Rosario no se dejó vencer por esas dificultades y continuó en su negocio con más cuidado.
El hecho que la orilló al borde de un infarto fue cuando la detuvieron unos pandilleros. Le preguntaron qué traía de venta y ella les recetó el menú de sabores de los helados. Uno de los tipos le preguntó si traficaba con mariguana, cocaína u otras sustancias. Ella, aferrada al timón, replicó que nada de eso. Entonces, el tipo le mostró un arma. Le dijo que se fuera con su carcacha a otro lado, que si la volvía ver por ahí la iba a pasar muy mal. Esas calles eran parte de un recorrido de venta de dogas y ella estaba de más.
Ante el peligro de muerte resolvió alejarse lo más veloz que pudo.

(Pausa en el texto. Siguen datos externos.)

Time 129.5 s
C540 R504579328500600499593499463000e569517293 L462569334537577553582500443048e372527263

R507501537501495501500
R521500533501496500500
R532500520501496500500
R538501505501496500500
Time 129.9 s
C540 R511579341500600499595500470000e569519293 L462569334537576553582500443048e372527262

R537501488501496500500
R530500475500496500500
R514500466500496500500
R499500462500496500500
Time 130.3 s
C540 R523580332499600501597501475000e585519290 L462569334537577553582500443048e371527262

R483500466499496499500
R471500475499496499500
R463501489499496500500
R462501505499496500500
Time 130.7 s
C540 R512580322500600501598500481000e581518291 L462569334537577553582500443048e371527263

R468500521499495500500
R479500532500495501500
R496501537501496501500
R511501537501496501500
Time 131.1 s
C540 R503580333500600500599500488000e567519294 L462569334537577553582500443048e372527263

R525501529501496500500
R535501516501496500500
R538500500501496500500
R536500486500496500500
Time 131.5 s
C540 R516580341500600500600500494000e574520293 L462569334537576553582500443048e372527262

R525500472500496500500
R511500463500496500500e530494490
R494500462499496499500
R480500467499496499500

A la mañana siguiente no quiso levantase y bregar de nuevo con el negocio. Estaba llena de malas experiencias y acumular estrés era lo que menos quería. Soñar no es difícil, lo arduo es traer las fantasías a la realidad donde no encajan o no logran materializarse. Los sueños son solo eso y se disipan en el aire. Fue advertida por sus conocidos que algunos vendedores ambulantes andan en una y otra cosa, que todo se mueve en cadena.
Después de meditar su caso decidió vender el camión. Con el dinero que le dieron se compró un carrito maltrecho. Nada especial, pero en buen estado que la llevara de nuevo a la fábrica de costura. Quizás el sueño americano estaba en otra dirección y necesitaba tiempo para pensar.